Rather than being a single condition, new research published in the American Journal of Psychiatry suggests that schizophrenia may be a group of eight genetically different diseases – each with their own symptoms. The scientists classified various profiles of schizophrenia symptoms into eight qualitative types of different diseases. Schizophrenia affects about 1% of the world’s population. Previous research has suggested that 80% of the risk for having schizophrenia is hereditary. Historically though, scientists have struggled to pinpoint which genes increase risk for schizophrenia. Despite this, in 2014, researchers from Cardiff University School of Medicine in the UK reported that they had linked 108 genes – 83 of them newly discovered – to schizophrenia. However, co-author of that study, Prof. Michael O’Donovan, warned that: “Genetics only provides pointers to aspects of biology, but other research is needed to follow up those pointers and translate that into a detailed understanding of disease mechanisms. So by providing lots of genetic clues, we have provided an unprecedented number of openings to study the biology of the disorder.”
In the new study, researchers from the universities of Granada in Spain and Washington in St Louis, MO, recruited 4,196 schizophrenia patients and 3,200 healthy controls to identify the different gene networks implicated in schizophrenia. The patients were divided into groups according to the extent of “positive symptoms” – such as hallucinations or deliriums – and “negative symptoms,” such as lack of initiative, problems with organizing thoughts and lack of connection between emotion and thought. The scientists then classified the profiles of these symptoms into eight qualitative types of different diseases.

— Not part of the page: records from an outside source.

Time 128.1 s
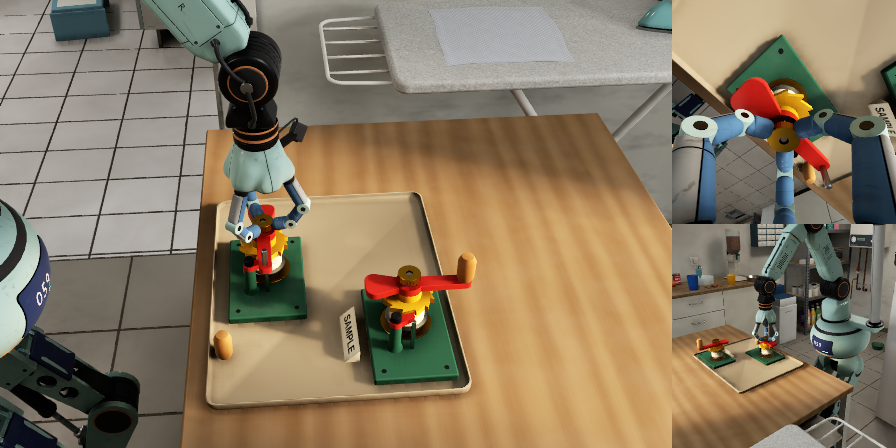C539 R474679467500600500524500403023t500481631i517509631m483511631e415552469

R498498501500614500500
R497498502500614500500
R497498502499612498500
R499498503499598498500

Researchers matched eight groups of symptoms to gene networks
Associations between individual genes and schizophrenia symptoms were found to be weak and inconsistent. However, where this study breaks from other studies into the genetic component of schizophrenia is by choosing to investigate the interaction of genes, rather than just associations between schizophrenia and individual genes. “What we did with this research,” the authors write, “after a decade of frustration in the field of psychiatric genetics, is identify the manner in which the genes interact with each other, in an orchestrated manner in the case of healthy patients, or disorganized, as happens in the cases that lead to the different types of schizophrenia.” The researchers first identified 42 groups of genes that appeared to influence schizophrenia risk, then calculated that they contribute to 70-100% of schizophrenia risk. The authors note that it is, therefore, almost impossible for individuals with certain genetic variant networks to avoid schizophrenia. These findings were subsequently replicated in two independent samples of schizophrenia patients.
“Genes do not operate on their own, in an isolated manner,” co-author Igor Zwir, from the University of Granada, explains. “They rather work with each other as an orchestra. To understand how they work, we must not just know what each member of this orchestra is like, but also how they interact with each other.” He continues: “In the past, scientists had searched for associations between individual genes and schizophrenia. What was lacking was the idea that these genes do not act independently, but that they work as a group instead, to disturb the structure and the functions of the brain, thus causing the disease.” Zwir believes that by identifying these gene networks and how they correlate with symptoms in individual patients it will soon be possible to develop localized treatments for the specific paths implicated in the individual’s schizophrenia.
This article first appeared MNT, 15 January 2015.